Le monde universitaire a presque unanimement réagi à cette saillie provocatrice, depuis les organisations syndicales jusqu’à la Conférence des présidents d’universités [2] et la direction du CNRS [3], en passant par l’alliance Athena [4], chargée par la ministre d’enquêter sur « l’islamo-gauchisme » dans la recherche et qui y a opposé une fin de non-recevoir. Des milliers d’enseignant·es-chercheur·es ont également demandé la démission de la ministre [5], tant l’intrusion du pouvoir politique dans l’activité de recherche est considérée comme allant à l’encontre de l’indépendance de la recherche et des libertés académiques nécessaires à la production scientifique. La sociologue et militante féministe turque réfugiée en France Pinar Selek a ainsi écrit dans une lettre ouverte à la ministre : « Votre discours réveille tout ce que j’ai vécu et tout ce que mes collègues en Turquie sont en train de vivre, sous l’islamo-fascisme. » [6] De quoi renvoyer Vidal dans les cordes.

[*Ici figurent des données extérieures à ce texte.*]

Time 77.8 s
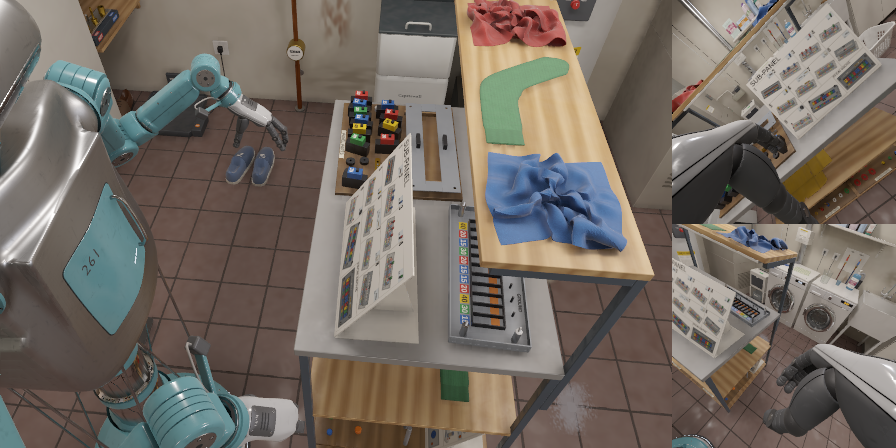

Face aux offensives fascisantes il faut faire bloc, et il est heureux et rassurant d’observer la réaction massive et quasi-unanime de la communauté universitaire. Mais ces réponses à la ministre ne doivent pas masquer la diversité des positions (institutionnelles, syndicales, individuelles) comme des conceptions relativement à la cible des attaques de Blanquer puis de Vidal. Car derrière la dénonciation de « l’islamo-gauchisme », Vidal et l’extrême droite visent pêle-mêle des études académiques et des cercles militants : les travaux en sciences sociales reprenant les catégories de l’intersectionnalité, du genre, de la race et de la classe, les études post-coloniales et autres travaux issus des subaltern studies, mais aussi la plupart des groupes féministes, antiracistes, d’extrême gauche ou libertaires, ou des groupes éloignés comme le PIR, dont les positions peuvent s’appuyer peu ou prou sur certains de ces travaux [7].
S’il y a un point sur lequel il faut insister relativement à l’épisode en cours, c’est que quoi qu’en prétende Vidal l’écart est réel entre travaux de recherche et engagement militant, et que les distinctions offertes par les approches intersectionnelles n’ont pas de traduction univoque en stratégies politiques. Pour ce qui nous intéresse ici, il importe de ne pas glisser de la défense inconditionnelle des travaux de recherche et des courants politiques visés par Vidal et l’extrême droite à la reprise acritique de leurs conceptions et positions pour nos propres stratégies. Dans notre camp politique, certain·es restent rivé·es à l’universalisme des « pères fondateurs » tandis que d’autres voudraient tout jeter par-dessus bord. Il reste une voie médiane à construire, qui prenne appui sur les combats féministes et antiracistes des dernières décennies comme sur les travaux en sciences sociales qui les ont irrigués, pour renouveler l’ambition émancipatrice de l’universalisme [8].